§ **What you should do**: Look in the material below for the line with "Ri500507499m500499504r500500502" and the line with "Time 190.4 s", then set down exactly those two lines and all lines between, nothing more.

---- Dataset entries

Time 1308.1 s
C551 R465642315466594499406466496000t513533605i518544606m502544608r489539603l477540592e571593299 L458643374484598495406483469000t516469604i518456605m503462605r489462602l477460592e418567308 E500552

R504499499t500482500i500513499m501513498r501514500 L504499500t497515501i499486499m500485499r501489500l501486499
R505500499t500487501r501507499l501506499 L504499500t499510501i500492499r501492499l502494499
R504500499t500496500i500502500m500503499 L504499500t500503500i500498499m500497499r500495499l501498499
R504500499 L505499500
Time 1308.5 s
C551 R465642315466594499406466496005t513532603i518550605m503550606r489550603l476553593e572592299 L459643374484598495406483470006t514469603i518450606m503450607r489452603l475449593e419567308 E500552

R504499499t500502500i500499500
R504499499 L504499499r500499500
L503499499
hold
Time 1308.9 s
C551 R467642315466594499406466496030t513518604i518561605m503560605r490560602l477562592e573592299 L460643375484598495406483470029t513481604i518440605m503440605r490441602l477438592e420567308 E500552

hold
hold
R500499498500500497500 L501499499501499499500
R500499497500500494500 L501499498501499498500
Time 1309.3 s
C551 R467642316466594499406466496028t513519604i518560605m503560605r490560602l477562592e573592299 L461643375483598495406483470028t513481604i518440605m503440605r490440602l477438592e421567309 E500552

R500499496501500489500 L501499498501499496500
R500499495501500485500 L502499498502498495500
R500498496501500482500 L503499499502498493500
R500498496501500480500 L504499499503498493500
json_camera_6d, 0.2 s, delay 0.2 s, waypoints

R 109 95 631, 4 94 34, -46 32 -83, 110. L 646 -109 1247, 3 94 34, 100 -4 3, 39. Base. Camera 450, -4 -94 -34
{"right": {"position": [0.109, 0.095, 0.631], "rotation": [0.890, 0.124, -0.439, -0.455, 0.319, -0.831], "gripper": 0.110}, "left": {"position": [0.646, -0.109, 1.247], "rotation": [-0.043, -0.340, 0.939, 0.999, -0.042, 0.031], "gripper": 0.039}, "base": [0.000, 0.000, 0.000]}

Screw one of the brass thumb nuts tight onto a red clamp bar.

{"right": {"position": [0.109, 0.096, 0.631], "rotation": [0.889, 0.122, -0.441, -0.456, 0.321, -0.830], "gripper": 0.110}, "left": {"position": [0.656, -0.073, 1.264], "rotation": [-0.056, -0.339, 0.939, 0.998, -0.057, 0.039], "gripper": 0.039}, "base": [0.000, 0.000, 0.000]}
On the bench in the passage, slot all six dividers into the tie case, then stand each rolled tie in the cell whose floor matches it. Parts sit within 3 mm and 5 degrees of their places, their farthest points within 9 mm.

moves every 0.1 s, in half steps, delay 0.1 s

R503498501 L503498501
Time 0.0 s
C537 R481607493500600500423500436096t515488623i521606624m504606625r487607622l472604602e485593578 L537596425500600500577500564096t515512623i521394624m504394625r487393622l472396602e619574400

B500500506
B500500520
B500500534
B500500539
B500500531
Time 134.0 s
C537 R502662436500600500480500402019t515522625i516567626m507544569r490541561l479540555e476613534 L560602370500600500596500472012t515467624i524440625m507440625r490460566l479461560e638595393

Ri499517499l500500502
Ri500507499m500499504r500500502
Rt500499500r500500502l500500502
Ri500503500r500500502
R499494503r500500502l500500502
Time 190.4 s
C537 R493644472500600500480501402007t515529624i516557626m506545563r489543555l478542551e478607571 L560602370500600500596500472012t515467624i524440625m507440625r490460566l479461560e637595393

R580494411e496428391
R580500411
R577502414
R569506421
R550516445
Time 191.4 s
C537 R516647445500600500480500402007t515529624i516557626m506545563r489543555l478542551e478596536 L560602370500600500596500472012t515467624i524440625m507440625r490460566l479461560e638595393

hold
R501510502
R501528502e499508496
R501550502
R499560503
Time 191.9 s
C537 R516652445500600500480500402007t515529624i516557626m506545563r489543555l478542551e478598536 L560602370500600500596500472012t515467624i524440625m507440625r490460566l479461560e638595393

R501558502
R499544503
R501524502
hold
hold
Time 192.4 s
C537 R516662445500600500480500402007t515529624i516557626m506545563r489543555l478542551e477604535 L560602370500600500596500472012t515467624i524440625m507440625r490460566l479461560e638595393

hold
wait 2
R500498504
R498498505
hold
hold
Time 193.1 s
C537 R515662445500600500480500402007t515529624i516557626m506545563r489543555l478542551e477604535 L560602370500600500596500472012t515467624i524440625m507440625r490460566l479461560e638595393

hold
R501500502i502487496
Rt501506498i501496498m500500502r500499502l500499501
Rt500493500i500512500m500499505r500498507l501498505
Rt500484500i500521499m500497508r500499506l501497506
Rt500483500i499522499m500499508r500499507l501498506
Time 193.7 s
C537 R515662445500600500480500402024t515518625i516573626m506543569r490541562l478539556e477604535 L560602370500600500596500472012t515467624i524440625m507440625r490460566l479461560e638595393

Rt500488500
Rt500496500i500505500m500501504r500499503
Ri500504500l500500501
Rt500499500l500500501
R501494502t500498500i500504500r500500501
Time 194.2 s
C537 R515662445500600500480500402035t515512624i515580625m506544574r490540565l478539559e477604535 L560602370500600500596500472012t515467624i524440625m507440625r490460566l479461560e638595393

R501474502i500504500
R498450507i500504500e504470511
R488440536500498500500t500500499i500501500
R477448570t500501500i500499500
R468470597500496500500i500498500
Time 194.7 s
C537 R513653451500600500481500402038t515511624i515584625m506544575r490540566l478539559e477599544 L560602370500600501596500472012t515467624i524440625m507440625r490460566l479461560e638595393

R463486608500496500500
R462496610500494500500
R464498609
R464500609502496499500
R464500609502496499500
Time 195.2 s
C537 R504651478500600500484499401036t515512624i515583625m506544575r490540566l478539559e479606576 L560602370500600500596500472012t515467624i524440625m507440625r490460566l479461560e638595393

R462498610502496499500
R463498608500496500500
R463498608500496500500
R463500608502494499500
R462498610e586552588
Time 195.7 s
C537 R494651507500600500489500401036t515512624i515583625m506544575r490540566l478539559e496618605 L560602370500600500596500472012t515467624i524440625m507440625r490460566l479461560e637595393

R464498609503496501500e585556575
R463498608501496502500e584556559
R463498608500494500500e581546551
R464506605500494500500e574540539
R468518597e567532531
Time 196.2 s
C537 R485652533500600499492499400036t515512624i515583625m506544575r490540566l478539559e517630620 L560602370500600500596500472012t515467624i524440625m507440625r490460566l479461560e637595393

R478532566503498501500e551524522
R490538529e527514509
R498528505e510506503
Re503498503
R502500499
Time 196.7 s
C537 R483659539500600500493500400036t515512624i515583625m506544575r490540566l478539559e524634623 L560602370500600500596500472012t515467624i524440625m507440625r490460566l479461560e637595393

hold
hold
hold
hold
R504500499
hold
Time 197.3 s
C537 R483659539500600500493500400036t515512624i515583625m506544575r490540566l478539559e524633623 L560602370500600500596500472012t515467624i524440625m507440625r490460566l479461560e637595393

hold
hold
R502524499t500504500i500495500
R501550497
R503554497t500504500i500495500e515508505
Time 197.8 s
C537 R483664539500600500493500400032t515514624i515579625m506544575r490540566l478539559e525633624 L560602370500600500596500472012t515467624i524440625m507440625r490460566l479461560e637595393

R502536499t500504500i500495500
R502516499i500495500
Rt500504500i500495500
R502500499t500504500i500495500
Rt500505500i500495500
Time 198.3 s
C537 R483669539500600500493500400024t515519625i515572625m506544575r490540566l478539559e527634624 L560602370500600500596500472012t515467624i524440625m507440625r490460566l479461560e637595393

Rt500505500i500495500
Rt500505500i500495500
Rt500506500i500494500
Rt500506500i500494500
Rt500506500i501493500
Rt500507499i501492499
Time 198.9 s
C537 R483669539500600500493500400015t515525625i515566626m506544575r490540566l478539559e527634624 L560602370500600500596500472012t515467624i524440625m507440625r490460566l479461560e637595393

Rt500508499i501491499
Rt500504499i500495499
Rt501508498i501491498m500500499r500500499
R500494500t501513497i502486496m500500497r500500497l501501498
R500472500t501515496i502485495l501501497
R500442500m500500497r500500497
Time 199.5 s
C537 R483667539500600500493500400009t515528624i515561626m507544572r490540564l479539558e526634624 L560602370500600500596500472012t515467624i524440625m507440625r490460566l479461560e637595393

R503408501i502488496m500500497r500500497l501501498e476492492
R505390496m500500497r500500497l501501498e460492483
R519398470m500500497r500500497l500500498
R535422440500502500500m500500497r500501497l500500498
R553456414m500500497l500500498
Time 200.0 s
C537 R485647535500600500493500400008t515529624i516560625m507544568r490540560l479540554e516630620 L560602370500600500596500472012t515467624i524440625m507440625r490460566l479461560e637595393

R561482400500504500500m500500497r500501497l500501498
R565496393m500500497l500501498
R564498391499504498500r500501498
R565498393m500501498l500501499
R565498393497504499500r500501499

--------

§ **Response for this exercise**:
Ri500507499m500499504r500500502
Rt500499500r500500502l500500502
Ri500503500r500500502
R499494503r500500502l500500502
Time 190.4 s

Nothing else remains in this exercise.